- Born: Janet Koven
- Other names: Janet Koven Levit, J. K. Levit
- Occupations: attorney, law professor, university administrator
- Known for: First woman president of the University of Tulsa; first woman dean of the University of Tulsa College of Law

= Janet K. Levit =

Professor and university provost

Janet K. Levit is a professor at the University of Tulsa College of Law. She was the first woman to become dean of the law school, the first woman provost at the University of Tulsa, and the interim president of the University of Tulsa from June 2020 until June 2021, from the resignation of former president Gerard Clancy until the appointment of Brad Carson.

== Education ==
She enrolled in the Woodrow Wilson School of Public and International Affairs at Princeton University, where she earned the Bachelor of Arts (A.B.) in 1990. She then went to Yale University where she earned an M. A. in International Relations and her J.D. from Yale Law School, both in May 1994.

== Career ==
After graduating from Yale in 1994, she served as a law clerk for the chief judge of the U.S. Court of Appeals for the Tenth Circuit in Tulsa, Oklahoma, Stephanie K. Seymour from 1994 until 1995. She was employed at the Export-Import Bank of the United States from August 1998 until April 2000. In 2002, Levit became an assistant professor at University of Tulsa College of Law, where she was named professor in 2006. Levit was appointed Dean of the law school effective July 18, 2008; she was the first woman to hold that post, which she retained until 2015. In 2018 Levit became the first female provost at the University of Tulsa when she replaced Roger Blais. She served in that position until 2020; the position was then vacant until George Justice was appointed to succeed Levit in January 2022 by Brad Carson.
A faculty vote of no-confidence in Levit was passed 157–44 in November 2019. Levit was the interim president of the University of Tulsa (TU) at Tulsa, Oklahoma from 2020 to 2021. During that time, University of Tulsa students passed a no-confidence resolution against her by a 805 to 264 margin. At the end of her term as interim president in 2021, she returned to the University of Tulsa College of Law faculty.

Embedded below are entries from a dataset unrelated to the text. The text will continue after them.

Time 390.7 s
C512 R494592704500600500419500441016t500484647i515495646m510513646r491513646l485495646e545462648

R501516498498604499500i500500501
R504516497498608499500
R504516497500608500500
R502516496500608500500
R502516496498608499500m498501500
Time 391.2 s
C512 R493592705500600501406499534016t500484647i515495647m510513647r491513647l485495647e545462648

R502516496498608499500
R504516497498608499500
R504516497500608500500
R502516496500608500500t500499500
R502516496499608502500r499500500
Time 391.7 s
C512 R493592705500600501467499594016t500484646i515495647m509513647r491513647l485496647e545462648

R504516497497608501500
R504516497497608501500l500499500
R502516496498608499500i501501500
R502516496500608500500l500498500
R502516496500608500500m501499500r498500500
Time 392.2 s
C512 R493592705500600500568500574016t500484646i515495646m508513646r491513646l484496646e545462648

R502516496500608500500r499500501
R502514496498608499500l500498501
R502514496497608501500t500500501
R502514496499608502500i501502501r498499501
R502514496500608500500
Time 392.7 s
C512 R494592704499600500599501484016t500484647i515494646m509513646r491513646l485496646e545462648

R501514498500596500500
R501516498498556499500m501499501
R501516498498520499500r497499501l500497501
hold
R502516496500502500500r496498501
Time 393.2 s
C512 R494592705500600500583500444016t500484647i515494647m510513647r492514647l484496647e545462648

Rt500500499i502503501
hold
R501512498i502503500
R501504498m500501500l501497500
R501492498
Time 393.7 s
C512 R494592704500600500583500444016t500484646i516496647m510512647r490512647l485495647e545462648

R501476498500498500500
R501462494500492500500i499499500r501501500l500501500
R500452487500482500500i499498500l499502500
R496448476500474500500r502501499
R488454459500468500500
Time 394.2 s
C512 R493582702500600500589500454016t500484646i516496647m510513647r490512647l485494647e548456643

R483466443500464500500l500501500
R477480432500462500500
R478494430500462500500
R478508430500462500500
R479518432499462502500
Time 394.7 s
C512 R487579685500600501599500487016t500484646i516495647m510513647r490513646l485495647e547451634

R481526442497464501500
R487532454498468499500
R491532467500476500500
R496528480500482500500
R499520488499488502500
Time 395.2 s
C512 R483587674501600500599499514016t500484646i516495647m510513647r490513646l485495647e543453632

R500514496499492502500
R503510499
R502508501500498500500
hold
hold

== Selected publications ==
- Levit, Janet Koven (1998). "The Constitutionalization of Human Rights in Argentina: Problem or Promise"
- Levit, Janet Koven (2004). "The Dynamics of International Trade Finance Regulation: The Arrangement on Officially Supported Export Credits"
- Levit, Janet Koven (2007). "Bottom-up International Lawmaking: Reflections on the New Haven School of International Law"
- Levit, Janet Koven. "The Globalization of International Law"

== Awards and honors ==
In 2017, Levit received the Anna C. Roth Legacy Award from the YWCA Tulsa and the Mayor's Commission on the Status of Women.